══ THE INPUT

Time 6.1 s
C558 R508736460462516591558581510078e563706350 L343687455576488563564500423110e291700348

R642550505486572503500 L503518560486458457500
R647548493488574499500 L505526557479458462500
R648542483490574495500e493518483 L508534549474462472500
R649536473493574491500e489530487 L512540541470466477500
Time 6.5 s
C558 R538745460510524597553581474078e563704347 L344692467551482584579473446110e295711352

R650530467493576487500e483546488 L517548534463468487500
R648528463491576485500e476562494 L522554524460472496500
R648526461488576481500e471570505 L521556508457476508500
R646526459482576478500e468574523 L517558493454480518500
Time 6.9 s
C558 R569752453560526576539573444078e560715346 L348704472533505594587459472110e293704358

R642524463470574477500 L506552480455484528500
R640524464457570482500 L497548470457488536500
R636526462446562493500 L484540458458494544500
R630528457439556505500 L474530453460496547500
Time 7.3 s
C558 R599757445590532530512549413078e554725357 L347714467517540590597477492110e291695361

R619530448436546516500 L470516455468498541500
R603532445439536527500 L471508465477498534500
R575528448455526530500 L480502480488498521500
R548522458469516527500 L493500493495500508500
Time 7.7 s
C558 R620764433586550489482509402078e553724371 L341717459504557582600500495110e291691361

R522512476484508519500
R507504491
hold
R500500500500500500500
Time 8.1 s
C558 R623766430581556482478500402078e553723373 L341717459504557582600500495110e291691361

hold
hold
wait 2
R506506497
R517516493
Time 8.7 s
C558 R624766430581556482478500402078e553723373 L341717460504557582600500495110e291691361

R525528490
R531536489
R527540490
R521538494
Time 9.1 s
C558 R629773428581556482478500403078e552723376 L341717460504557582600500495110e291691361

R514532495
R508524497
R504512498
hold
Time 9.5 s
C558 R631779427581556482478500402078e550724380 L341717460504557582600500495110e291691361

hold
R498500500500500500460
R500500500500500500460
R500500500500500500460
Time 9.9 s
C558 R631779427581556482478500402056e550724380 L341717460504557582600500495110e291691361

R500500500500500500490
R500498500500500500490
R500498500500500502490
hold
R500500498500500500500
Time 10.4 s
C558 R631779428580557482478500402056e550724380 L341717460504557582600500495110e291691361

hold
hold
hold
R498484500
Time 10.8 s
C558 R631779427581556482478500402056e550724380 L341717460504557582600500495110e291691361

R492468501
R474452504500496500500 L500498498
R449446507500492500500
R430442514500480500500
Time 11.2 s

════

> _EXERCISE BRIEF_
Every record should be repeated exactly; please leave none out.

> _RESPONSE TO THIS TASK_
Time 6.1 s
C558 R508736460462516591558581510078e563706350 L343687455576488563564500423110e291700348

R642550505486572503500 L503518560486458457500
R647548493488574499500 L505526557479458462500
R648542483490574495500e493518483 L508534549474462472500
R649536473493574491500e489530487 L512540541470466477500
Time 6.5 s
C558 R538745460510524597553581474078e563704347 L344692467551482584579473446110e295711352

R650530467493576487500e483546488 L517548534463468487500
R648528463491576485500e476562494 L522554524460472496500
R648526461488576481500e471570505 L521556508457476508500
R646526459482576478500e468574523 L517558493454480518500
Time 6.9 s
C558 R569752453560526576539573444078e560715346 L348704472533505594587459472110e293704358

R642524463470574477500 L506552480455484528500
R640524464457570482500 L497548470457488536500
R636526462446562493500 L484540458458494544500
R630528457439556505500 L474530453460496547500
Time 7.3 s
C558 R599757445590532530512549413078e554725357 L347714467517540590597477492110e291695361

R619530448436546516500 L470516455468498541500
R603532445439536527500 L471508465477498534500
R575528448455526530500 L480502480488498521500
R548522458469516527500 L493500493495500508500
Time 7.7 s
C558 R620764433586550489482509402078e553724371 L341717459504557582600500495110e291691361

R522512476484508519500
R507504491
hold
R500500500500500500500
Time 8.1 s
C558 R623766430581556482478500402078e553723373 L341717459504557582600500495110e291691361

hold
hold
wait 2
R506506497
R517516493
Time 8.7 s
C558 R624766430581556482478500402078e553723373 L341717460504557582600500495110e291691361

R525528490
R531536489
R527540490
R521538494
Time 9.1 s
C558 R629773428581556482478500403078e552723376 L341717460504557582600500495110e291691361

R514532495
R508524497
R504512498
hold
Time 9.5 s
C558 R631779427581556482478500402078e550724380 L341717460504557582600500495110e291691361

hold
R498500500500500500460
R500500500500500500460
R500500500500500500460
Time 9.9 s
C558 R631779427581556482478500402056e550724380 L341717460504557582600500495110e291691361

R500500500500500500490
R500498500500500500490
R500498500500500502490
hold
R500500498500500500500
Time 10.4 s
C558 R631779428580557482478500402056e550724380 L341717460504557582600500495110e291691361

hold
hold
hold
R498484500
Time 10.8 s
C558 R631779427581556482478500402056e550724380 L341717460504557582600500495110e291691361

R492468501
R474452504500496500500 L500498498
R449446507500492500500
R430442514500480500500
Time 11.2 s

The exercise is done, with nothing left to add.